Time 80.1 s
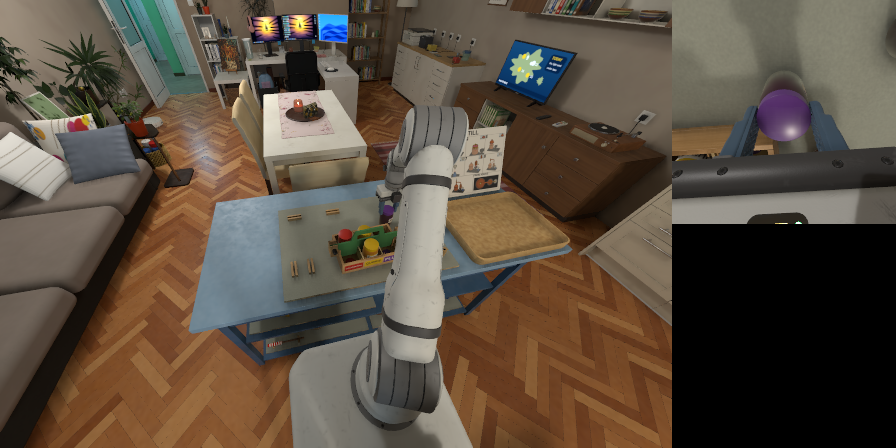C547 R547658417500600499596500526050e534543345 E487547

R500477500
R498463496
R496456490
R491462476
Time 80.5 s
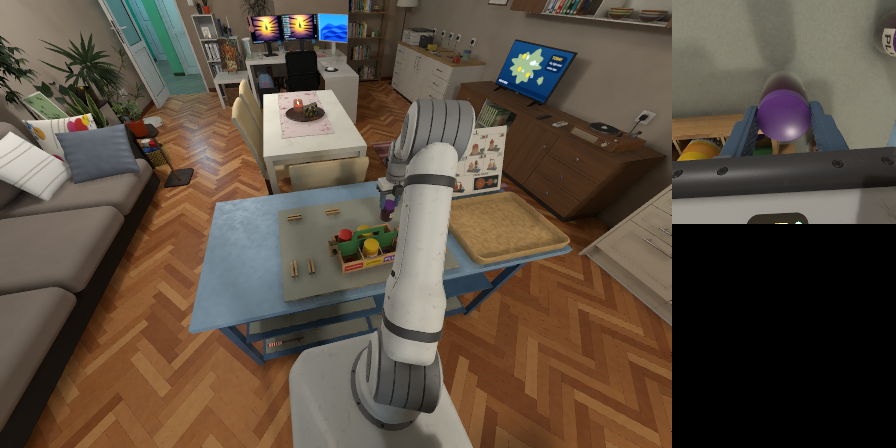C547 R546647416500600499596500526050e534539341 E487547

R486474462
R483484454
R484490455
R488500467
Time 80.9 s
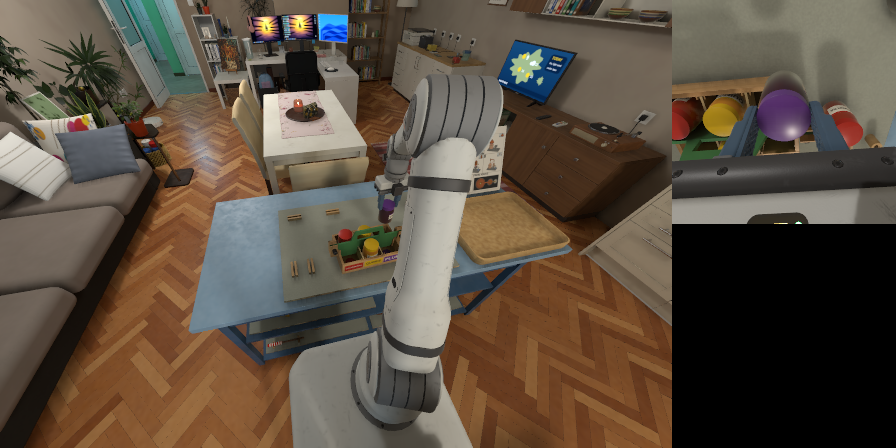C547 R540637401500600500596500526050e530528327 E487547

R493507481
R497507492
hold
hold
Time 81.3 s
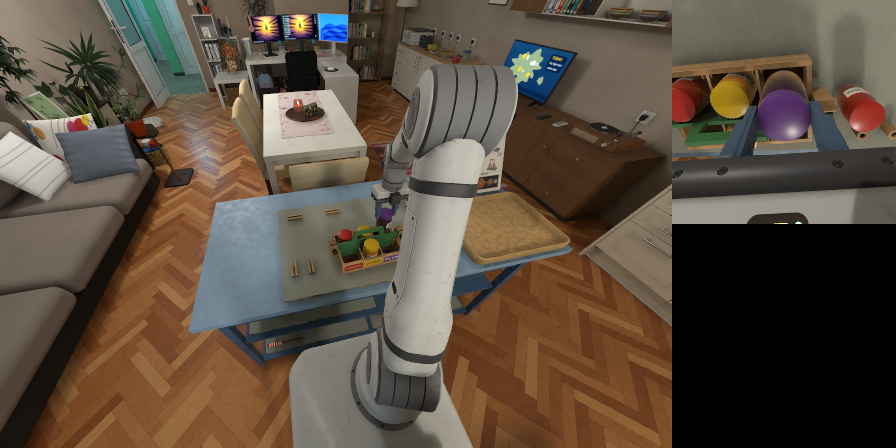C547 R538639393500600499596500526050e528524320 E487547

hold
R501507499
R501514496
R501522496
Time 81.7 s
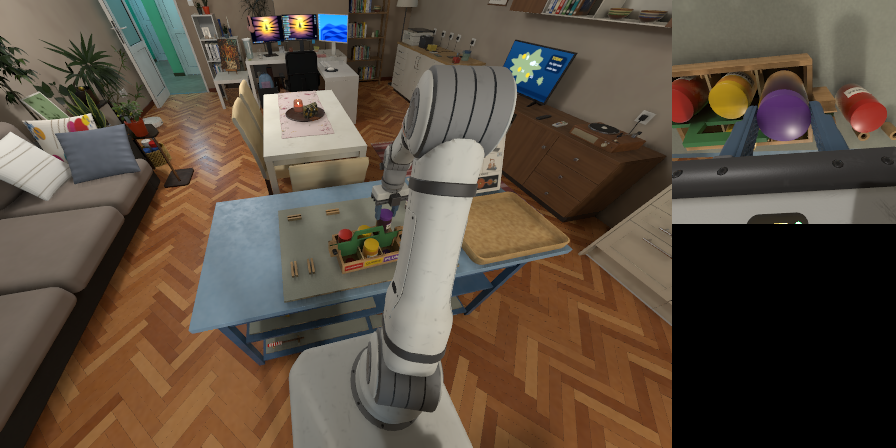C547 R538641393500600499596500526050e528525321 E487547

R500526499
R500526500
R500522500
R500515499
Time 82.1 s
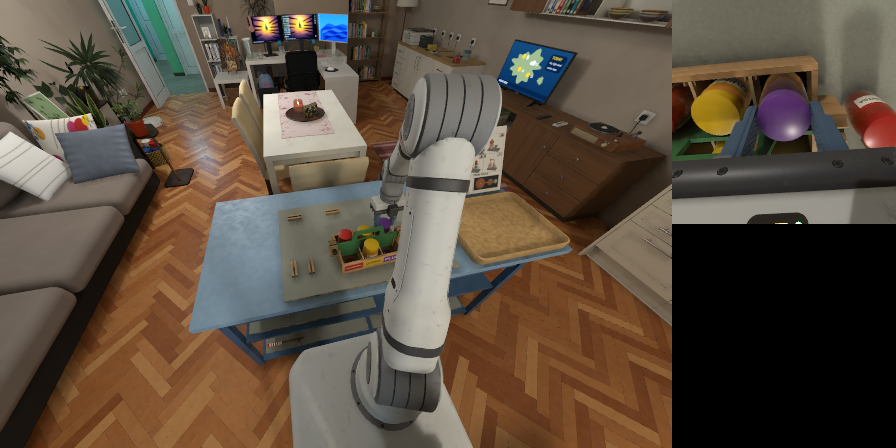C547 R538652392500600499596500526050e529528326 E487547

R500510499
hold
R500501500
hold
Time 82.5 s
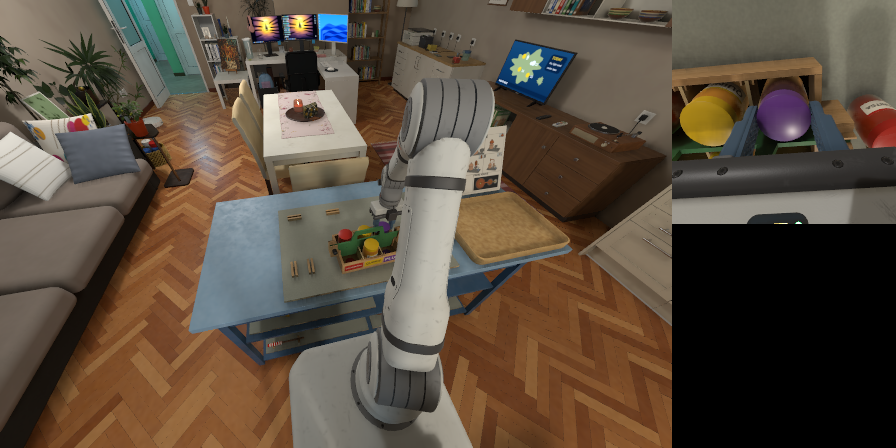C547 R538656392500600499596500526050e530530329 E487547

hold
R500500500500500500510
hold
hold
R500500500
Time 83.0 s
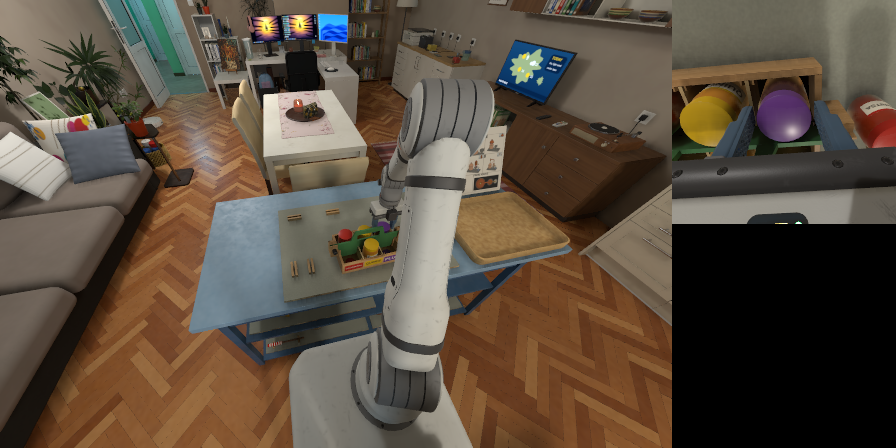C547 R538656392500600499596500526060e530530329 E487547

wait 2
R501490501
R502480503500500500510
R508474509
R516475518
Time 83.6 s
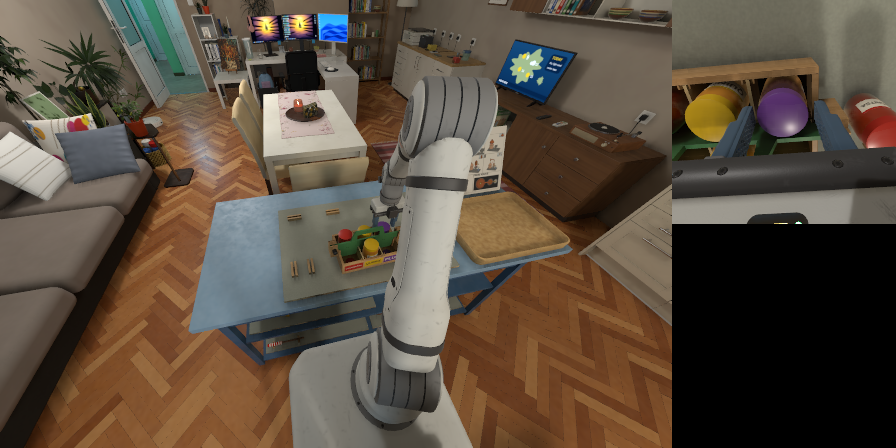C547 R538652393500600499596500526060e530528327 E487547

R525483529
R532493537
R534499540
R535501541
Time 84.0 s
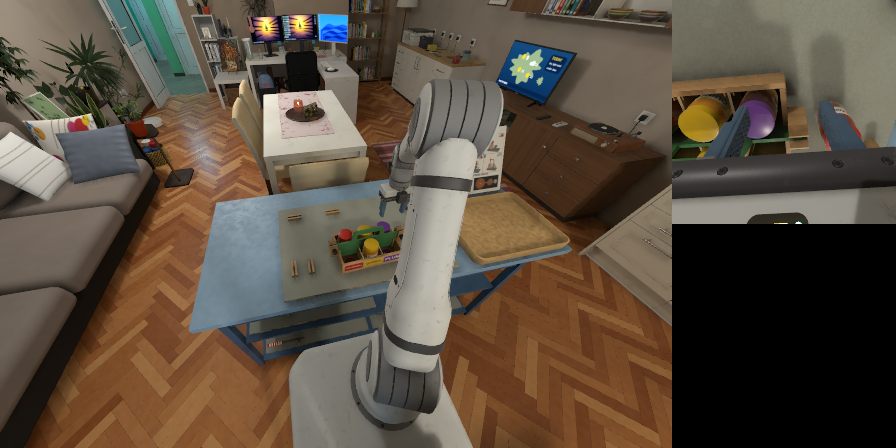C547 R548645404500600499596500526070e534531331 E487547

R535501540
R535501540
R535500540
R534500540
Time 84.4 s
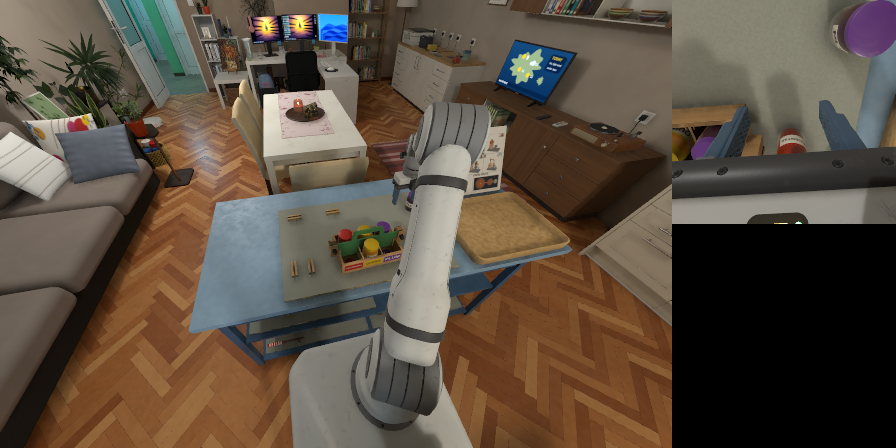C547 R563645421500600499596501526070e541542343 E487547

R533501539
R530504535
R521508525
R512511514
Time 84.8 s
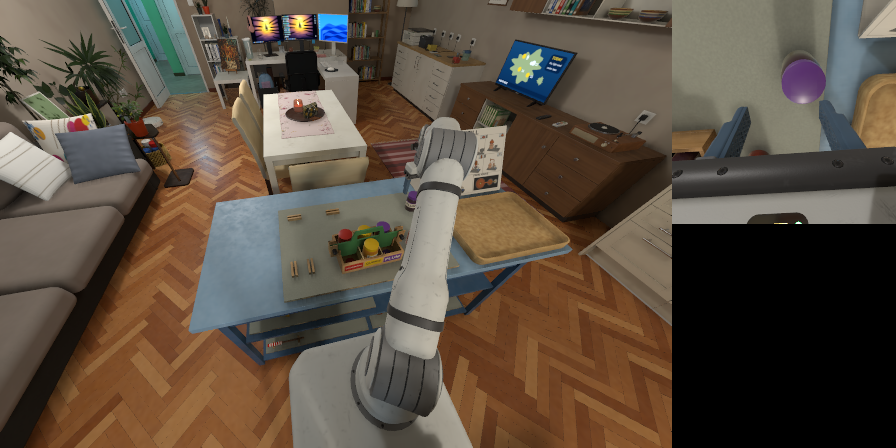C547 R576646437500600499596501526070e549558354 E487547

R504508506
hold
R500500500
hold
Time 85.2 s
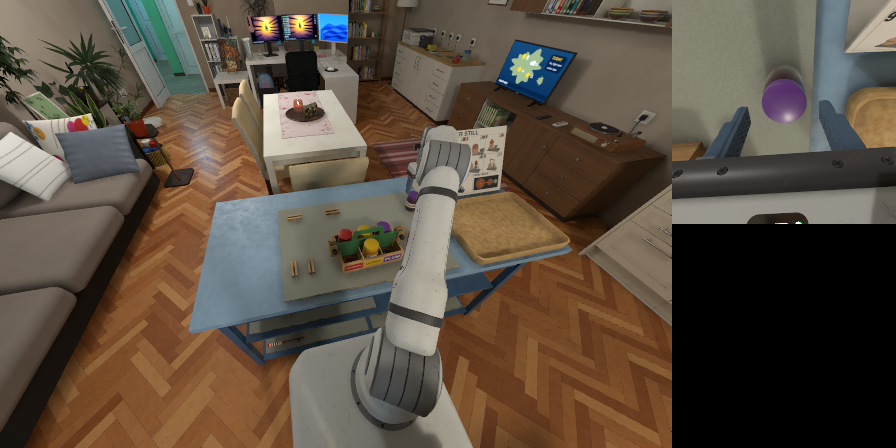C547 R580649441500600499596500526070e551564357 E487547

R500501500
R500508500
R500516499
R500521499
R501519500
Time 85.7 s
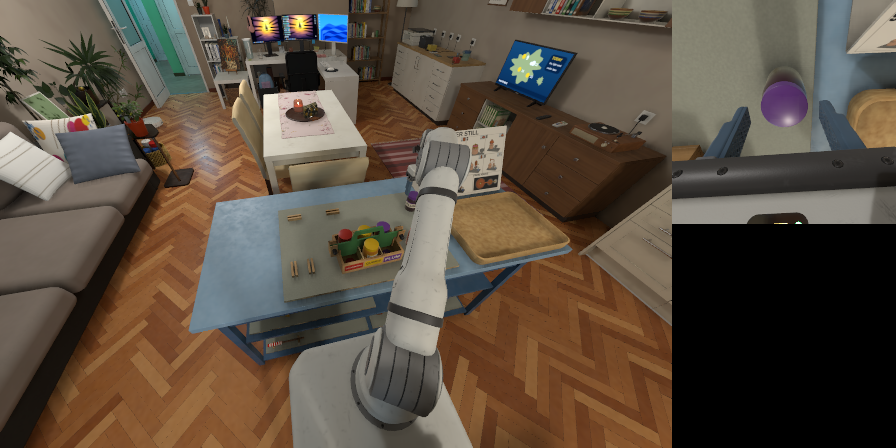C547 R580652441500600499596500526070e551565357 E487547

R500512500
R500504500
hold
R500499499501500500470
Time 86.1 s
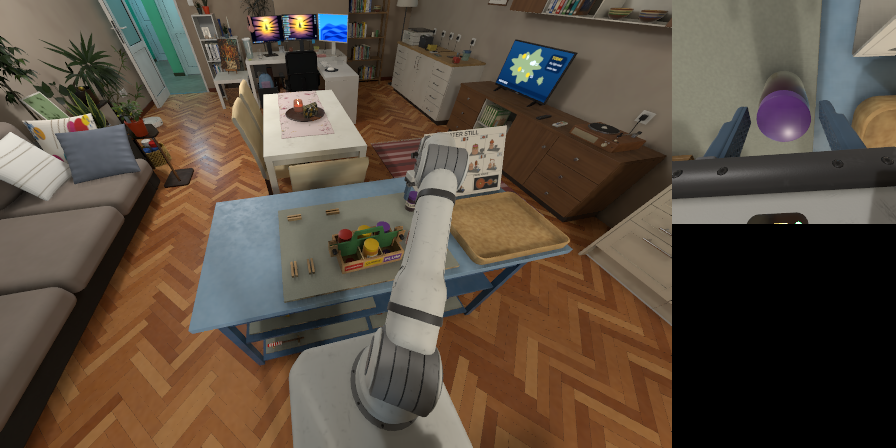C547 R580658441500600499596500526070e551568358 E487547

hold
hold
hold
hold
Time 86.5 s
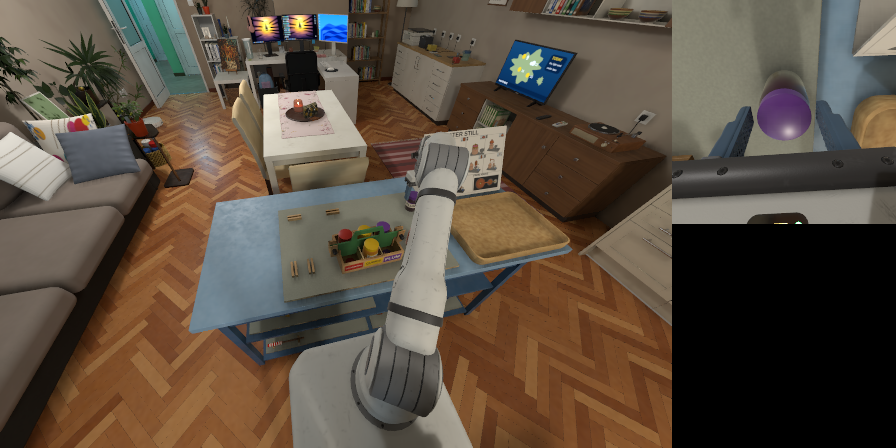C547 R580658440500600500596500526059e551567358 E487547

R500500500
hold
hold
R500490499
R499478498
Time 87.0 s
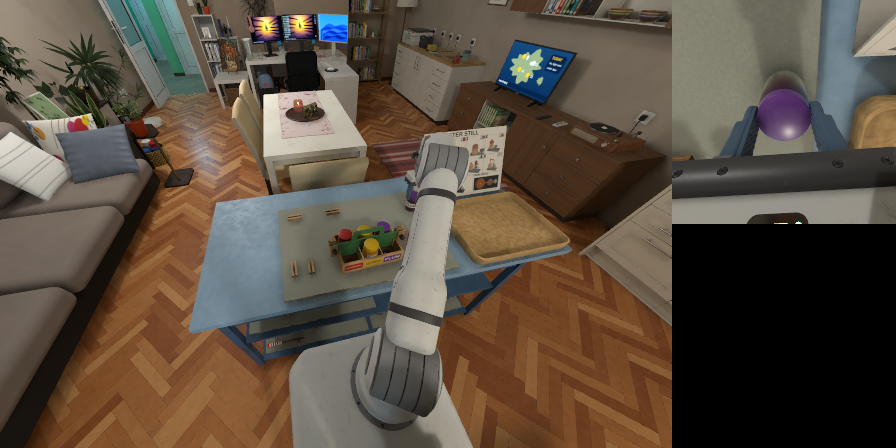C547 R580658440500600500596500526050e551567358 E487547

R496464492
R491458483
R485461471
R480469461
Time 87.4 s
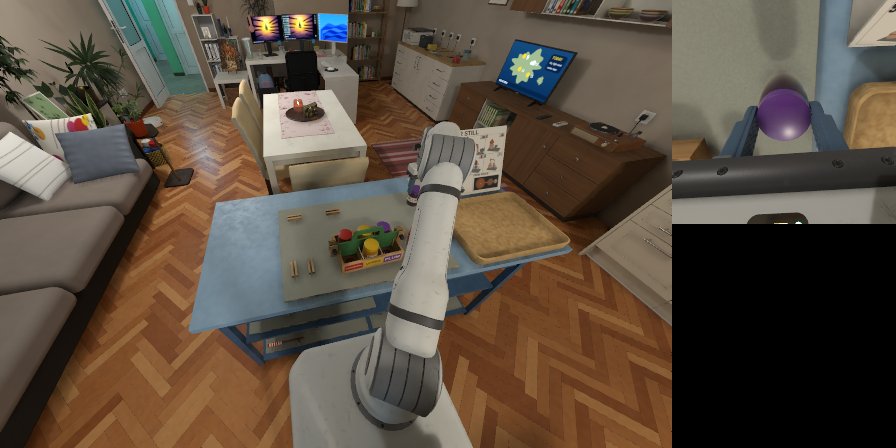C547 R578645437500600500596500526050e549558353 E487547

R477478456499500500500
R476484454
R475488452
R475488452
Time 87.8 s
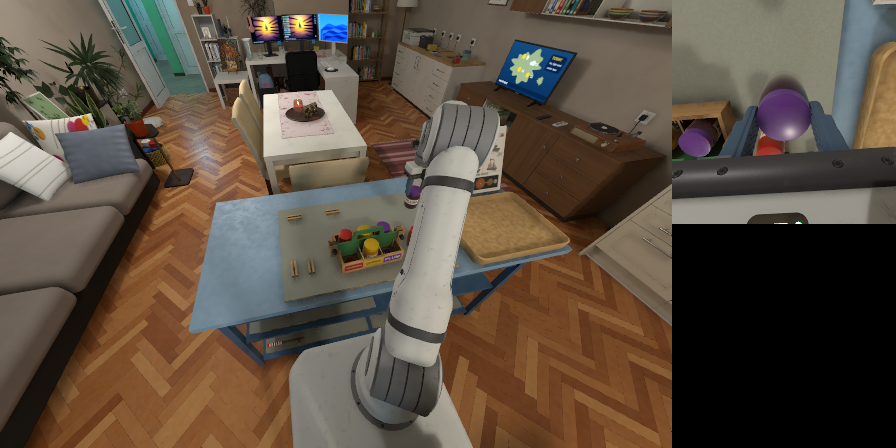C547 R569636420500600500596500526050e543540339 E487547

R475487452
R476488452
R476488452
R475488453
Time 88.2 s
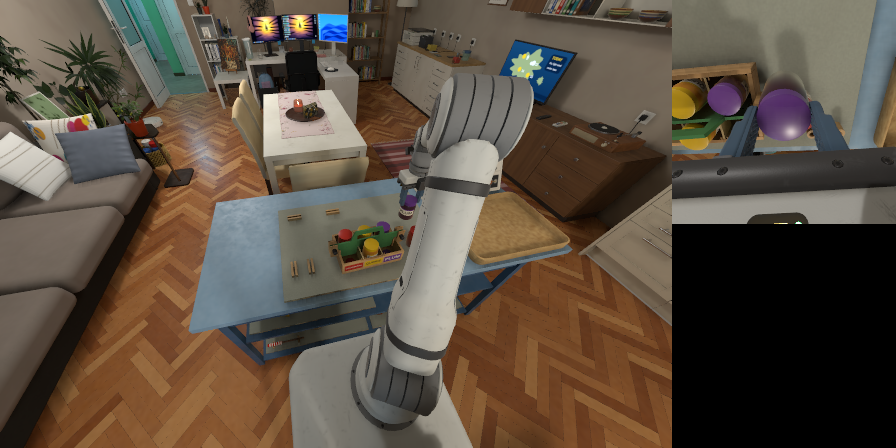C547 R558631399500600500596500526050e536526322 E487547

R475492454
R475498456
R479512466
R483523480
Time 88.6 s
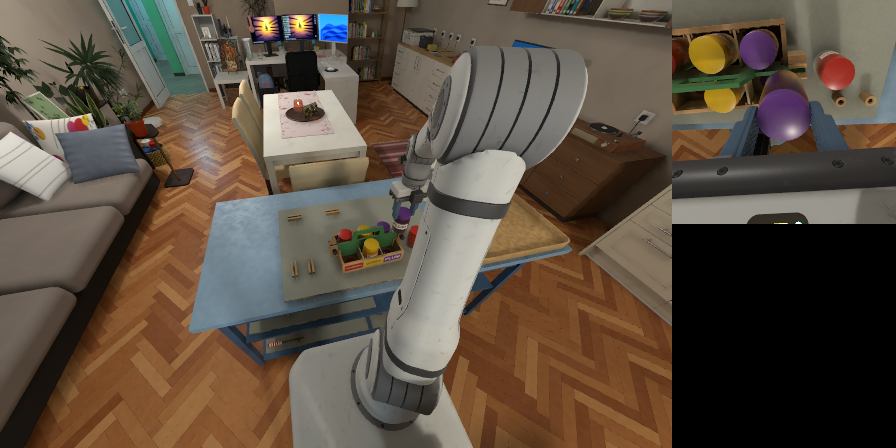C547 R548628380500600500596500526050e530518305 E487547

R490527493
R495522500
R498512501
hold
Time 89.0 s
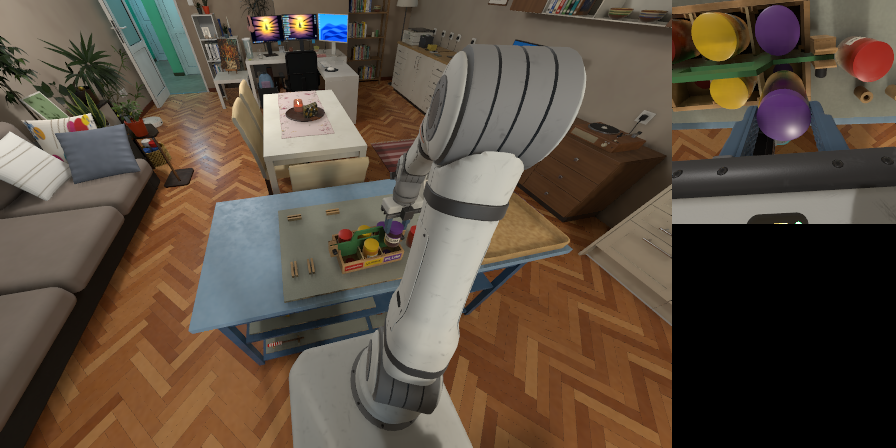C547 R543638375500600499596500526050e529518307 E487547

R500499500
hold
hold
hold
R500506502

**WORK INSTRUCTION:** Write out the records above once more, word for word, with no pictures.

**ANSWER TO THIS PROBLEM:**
Time 80.1 s
C547 R547658417500600499596500526050e534543345 E487547

R500477500
R498463496
R496456490
R491462476
Time 80.5 s
C547 R546647416500600499596500526050e534539341 E487547

R486474462
R483484454
R484490455
R488500467
Time 80.9 s
C547 R540637401500600500596500526050e530528327 E487547

R493507481
R497507492
hold
hold
Time 81.3 s
C547 R538639393500600499596500526050e528524320 E487547

hold
R501507499
R501514496
R501522496
Time 81.7 s
C547 R538641393500600499596500526050e528525321 E487547

R500526499
R500526500
R500522500
R500515499
Time 82.1 s
C547 R538652392500600499596500526050e529528326 E487547

R500510499
hold
R500501500
hold
Time 82.5 s
C547 R538656392500600499596500526050e530530329 E487547

hold
R500500500500500500510
hold
hold
R500500500
Time 83.0 s
C547 R538656392500600499596500526060e530530329 E487547

wait 2
R501490501
R502480503500500500510
R508474509
R516475518
Time 83.6 s
C547 R538652393500600499596500526060e530528327 E487547

R525483529
R532493537
R534499540
R535501541
Time 84.0 s
C547 R548645404500600499596500526070e534531331 E487547

R535501540
R535501540
R535500540
R534500540
Time 84.4 s
C547 R563645421500600499596501526070e541542343 E487547

R533501539
R530504535
R521508525
R512511514
Time 84.8 s
C547 R576646437500600499596501526070e549558354 E487547

R504508506
hold
R500500500
hold
Time 85.2 s
C547 R580649441500600499596500526070e551564357 E487547

R500501500
R500508500
R500516499
R500521499
R501519500
Time 85.7 s
C547 R580652441500600499596500526070e551565357 E487547

R500512500
R500504500
hold
R500499499501500500470
Time 86.1 s
C547 R580658441500600499596500526070e551568358 E487547

hold
hold
hold
hold
Time 86.5 s
C547 R580658440500600500596500526059e551567358 E487547

R500500500
hold
hold
R500490499
R499478498
Time 87.0 s
C547 R580658440500600500596500526050e551567358 E487547

R496464492
R491458483
R485461471
R480469461
Time 87.4 s
C547 R578645437500600500596500526050e549558353 E487547

R477478456499500500500
R476484454
R475488452
R475488452
Time 87.8 s
C547 R569636420500600500596500526050e543540339 E487547

R475487452
R476488452
R476488452
R475488453
Time 88.2 s
C547 R558631399500600500596500526050e536526322 E487547

R475492454
R475498456
R479512466
R483523480
Time 88.6 s
C547 R548628380500600500596500526050e530518305 E487547

R490527493
R495522500
R498512501
hold
Time 89.0 s
C547 R543638375500600499596500526050e529518307 E487547

R500499500
hold
hold
hold
R500506502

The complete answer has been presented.